Un métier bien appris, une femme bien choisie, il ne reste plus à Émile qu’à s’établir, ce qu’il fait en 1926 quand le couple reprend un atelier de bourrellerie-sellerie sur la place Madeleine à Beaune, là où convergent au moins deux fois par semaine tous les paysans venus du Val de Saône pour s’approvisionner.
Émile est l’artisan : ses mains travaillent le cuir, réparent, fabriquent et entretiennent. Annette a une intuition. Elle imagine que les futures clients auront besoin d’articles de voyage et de maroquinerie. Elle installe alors quelques articles sur le devant de la boutique. Sans le savoir, elle vient de donner naissance à la Maroquinerie Diot Sellier. Le succès est immédiatement au rendez-vous et l’affaire est florissante.
Trois enfants naîtront de cette union : Marie-Claudette qui décèdera prématurément peu avant sa troisième année, puis Jean-François et René.
Deuxième génération
Le petit Jean-François que tout le monde appelle Jean s’intéressera très vite aux activités de son papa, tant et si bien qu’après une courte scolarisation et l’obtention du certificat d’études, il devient naturellement ouvrier en bourrellerie sellerie. Il aura tout juste 19 ans quand Émile décède. Grâce à son courage, à celui de sa mère Annette et à leur détermination commune, la maison continue de vivre. Quant à René, le cadet, il choisira une autre voie et s’installera à Lyon après des études de comptabilité.

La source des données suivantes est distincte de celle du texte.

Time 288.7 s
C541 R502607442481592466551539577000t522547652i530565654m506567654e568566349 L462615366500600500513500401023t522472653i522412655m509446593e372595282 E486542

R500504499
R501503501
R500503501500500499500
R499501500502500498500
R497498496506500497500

Quelques années plus tard Jean épousera Marie-Thérèse, institutrice à l’école Jeanne d’Arc de Beaune, qui n’abandonnera pas pour autant son métier mais sera toujours présente, discrètement, pour soutenir son mari dans l’entreprise.
A la boutique c’est Annette et Colette, fidèle collaboratrice, qui reçoivent les clients.
Troisième génération
Très vite, Jean-Christophe arrive pour animer la vie du couple et “tournicoter“ dans les “pattes” de son papa jusqu’à attraper le virus et reprendre, au moment voulu, comme si tout était déjà écrit, l’entreprise familiale avec le même attachement à la qualité, au travail bien fait et au service du client.
Le métier évolue également et Jean-Christophe se spécialise dans la fabrication et la pose de bâches pour camion, chapiteau, toiture… tout en étant néanmoins capable de rénover la sellerie d’une voiture ou la selle d’un cheval !
Et puis un jour, une certaine Marie-France croise le chemin de Jean-Christophe et boum, c’est le début de la continuité. Le couple se marie et quatre enfants naissent de cette union : Marie-Agnès, Marie-Jeanne, François-Daniel et le petit dernier François-Guillaume que la famille a eu l’immense douleur de perdre suite à une maladie rare. Malgré le travail prodigué par ses enfants, Marie-France s’intéresse de plus en plus à la vie de l’entreprise. Jean-Christophe lui apprend, Marie-Thérèse la soutient, Jean l’accompagne et peu à peu, elle y trouve sa place et s’épanouit dans cet environnement. Les enfants ont grandi et Marie-Agnès active les signaux pour reprendre le flambeau. Rien n’est encore fait mais ce serait une grande fierté pour ses parents et signerait l’investissement de la quatrième génération. Rendez-vous dans quelques années !
Le mardi 16 juin dernier en soirée, la famille Diot avait réuni parents, clients, partenaires, amis, ainsi que Pierre Bolze – qui, avec Stéphanie son épouse, en toute discrétion, ont toujours été très présents dans les moments les plus difficiles autour de François-Guillaume – pour partager le verre de l’amitié afin de célébrer les cent ans de l’entreprise. C’est avec beaucoup d’émotion que Marie-France a retracé le parcours de cette vie qui n’a pas toujours été “un long fleuve tranquille” mais qui a réussi à traverser toutes les épreuves avec un extrême courage. Elle a adressé ses très sincères remerciements à toutes celles et tous ceux qui ont participé et participent encore à cette belle réussite.